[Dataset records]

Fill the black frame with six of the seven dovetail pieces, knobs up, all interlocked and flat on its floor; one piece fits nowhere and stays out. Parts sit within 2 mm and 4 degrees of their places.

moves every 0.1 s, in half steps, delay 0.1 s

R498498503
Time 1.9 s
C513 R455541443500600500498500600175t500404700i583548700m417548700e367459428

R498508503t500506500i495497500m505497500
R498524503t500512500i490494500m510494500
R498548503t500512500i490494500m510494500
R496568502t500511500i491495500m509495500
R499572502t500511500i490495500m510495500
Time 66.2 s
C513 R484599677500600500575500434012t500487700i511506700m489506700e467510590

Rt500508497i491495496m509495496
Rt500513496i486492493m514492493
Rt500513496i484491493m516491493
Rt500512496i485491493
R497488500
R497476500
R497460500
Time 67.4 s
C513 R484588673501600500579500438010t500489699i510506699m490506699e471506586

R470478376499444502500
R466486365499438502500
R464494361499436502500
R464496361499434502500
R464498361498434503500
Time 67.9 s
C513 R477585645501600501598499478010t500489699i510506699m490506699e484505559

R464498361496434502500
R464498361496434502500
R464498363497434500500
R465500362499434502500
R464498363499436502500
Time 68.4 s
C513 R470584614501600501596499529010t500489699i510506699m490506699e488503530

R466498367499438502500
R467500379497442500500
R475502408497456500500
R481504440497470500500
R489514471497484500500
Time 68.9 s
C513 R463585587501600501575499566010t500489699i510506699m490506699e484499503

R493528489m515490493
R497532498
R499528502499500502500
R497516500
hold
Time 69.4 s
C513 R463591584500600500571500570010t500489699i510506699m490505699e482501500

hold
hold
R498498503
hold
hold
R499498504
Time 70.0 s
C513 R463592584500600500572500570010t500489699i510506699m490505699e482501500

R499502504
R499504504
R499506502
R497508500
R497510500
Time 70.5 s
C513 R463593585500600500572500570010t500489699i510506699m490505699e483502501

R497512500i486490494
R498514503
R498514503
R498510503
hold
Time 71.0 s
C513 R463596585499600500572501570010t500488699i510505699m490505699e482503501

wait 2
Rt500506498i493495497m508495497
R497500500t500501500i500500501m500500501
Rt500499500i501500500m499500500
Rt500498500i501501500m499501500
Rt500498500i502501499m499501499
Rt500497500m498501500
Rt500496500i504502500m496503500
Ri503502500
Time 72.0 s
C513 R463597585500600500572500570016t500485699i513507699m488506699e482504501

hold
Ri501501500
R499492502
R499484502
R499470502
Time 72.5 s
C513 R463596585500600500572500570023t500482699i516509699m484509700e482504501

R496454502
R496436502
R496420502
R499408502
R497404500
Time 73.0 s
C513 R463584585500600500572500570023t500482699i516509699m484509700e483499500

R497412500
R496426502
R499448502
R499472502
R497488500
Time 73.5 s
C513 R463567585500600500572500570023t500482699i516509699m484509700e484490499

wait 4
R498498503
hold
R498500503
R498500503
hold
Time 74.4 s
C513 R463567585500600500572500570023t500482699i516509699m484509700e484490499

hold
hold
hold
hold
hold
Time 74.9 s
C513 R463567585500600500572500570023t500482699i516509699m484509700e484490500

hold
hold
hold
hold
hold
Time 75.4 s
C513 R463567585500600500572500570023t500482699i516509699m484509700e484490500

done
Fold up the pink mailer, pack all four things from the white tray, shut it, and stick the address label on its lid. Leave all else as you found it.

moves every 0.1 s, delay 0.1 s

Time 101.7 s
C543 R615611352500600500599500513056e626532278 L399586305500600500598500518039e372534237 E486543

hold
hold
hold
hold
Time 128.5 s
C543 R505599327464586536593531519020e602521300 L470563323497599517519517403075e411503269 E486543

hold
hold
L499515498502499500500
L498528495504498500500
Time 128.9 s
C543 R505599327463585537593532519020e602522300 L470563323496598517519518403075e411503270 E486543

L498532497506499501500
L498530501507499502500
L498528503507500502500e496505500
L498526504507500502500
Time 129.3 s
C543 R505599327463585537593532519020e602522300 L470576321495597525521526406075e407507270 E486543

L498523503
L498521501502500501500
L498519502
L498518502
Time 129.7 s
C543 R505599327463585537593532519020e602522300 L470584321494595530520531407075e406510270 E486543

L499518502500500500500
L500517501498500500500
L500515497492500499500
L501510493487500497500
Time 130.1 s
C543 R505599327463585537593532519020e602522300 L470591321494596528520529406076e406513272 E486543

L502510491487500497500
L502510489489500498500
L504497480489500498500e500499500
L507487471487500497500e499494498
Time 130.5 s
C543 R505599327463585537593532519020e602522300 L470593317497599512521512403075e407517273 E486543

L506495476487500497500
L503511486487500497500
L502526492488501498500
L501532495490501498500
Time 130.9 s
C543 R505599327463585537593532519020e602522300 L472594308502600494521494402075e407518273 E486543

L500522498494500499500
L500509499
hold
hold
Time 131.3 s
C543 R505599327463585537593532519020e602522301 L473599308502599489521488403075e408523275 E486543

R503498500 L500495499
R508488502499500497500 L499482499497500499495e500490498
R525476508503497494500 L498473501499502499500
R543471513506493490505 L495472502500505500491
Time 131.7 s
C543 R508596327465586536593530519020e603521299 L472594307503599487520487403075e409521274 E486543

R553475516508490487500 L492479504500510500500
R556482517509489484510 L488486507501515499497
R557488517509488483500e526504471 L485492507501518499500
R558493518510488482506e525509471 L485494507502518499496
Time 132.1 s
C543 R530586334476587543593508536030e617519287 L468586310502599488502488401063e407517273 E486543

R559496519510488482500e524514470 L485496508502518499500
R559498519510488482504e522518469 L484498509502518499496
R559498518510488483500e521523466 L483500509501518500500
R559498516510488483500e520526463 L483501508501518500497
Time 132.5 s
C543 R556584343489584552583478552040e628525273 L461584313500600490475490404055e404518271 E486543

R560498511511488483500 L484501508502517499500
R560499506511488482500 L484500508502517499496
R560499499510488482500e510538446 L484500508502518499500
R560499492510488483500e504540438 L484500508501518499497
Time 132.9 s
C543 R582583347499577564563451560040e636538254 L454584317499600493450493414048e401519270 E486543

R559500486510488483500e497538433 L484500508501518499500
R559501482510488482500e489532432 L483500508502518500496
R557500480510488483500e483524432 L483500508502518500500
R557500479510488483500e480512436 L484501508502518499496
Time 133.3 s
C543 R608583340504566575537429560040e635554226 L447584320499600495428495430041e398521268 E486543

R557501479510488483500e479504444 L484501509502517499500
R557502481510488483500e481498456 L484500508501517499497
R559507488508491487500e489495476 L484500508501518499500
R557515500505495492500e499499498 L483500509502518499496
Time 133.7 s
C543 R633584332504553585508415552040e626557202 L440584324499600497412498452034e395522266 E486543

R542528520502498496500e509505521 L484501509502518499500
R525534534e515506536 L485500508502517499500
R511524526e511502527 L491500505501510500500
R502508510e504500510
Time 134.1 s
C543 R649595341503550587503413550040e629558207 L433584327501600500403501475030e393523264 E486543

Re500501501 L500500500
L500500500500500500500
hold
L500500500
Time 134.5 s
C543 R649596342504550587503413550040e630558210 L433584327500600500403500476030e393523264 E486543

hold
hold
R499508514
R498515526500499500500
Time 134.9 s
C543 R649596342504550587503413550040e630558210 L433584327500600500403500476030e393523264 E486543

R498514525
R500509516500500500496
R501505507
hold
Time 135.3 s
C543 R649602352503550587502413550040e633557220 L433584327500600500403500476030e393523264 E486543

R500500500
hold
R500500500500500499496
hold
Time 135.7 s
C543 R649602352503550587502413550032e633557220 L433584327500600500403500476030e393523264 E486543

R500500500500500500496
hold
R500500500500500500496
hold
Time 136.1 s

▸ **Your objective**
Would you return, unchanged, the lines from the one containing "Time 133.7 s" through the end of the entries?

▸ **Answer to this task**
Time 133.7 s
C543 R633584332504553585508415552040e626557202 L440584324499600497412498452034e395522266 E486543

R542528520502498496500e509505521 L484501509502518499500
R525534534e515506536 L485500508502517499500
R511524526e511502527 L491500505501510500500
R502508510e504500510
Time 134.1 s
C543 R649595341503550587503413550040e629558207 L433584327501600500403501475030e393523264 E486543

Re500501501 L500500500
L500500500500500500500
hold
L500500500
Time 134.5 s
C543 R649596342504550587503413550040e630558210 L433584327500600500403500476030e393523264 E486543

hold
hold
R499508514
R498515526500499500500
Time 134.9 s
C543 R649596342504550587503413550040e630558210 L433584327500600500403500476030e393523264 E486543

R498514525
R500509516500500500496
R501505507
hold
Time 135.3 s
C543 R649602352503550587502413550040e633557220 L433584327500600500403500476030e393523264 E486543

R500500500
hold
R500500500500500499496
hold
Time 135.7 s
C543 R649602352503550587502413550032e633557220 L433584327500600500403500476030e393523264 E486543

R500500500500500500496
hold
R500500500500500500496
hold
Time 136.1 s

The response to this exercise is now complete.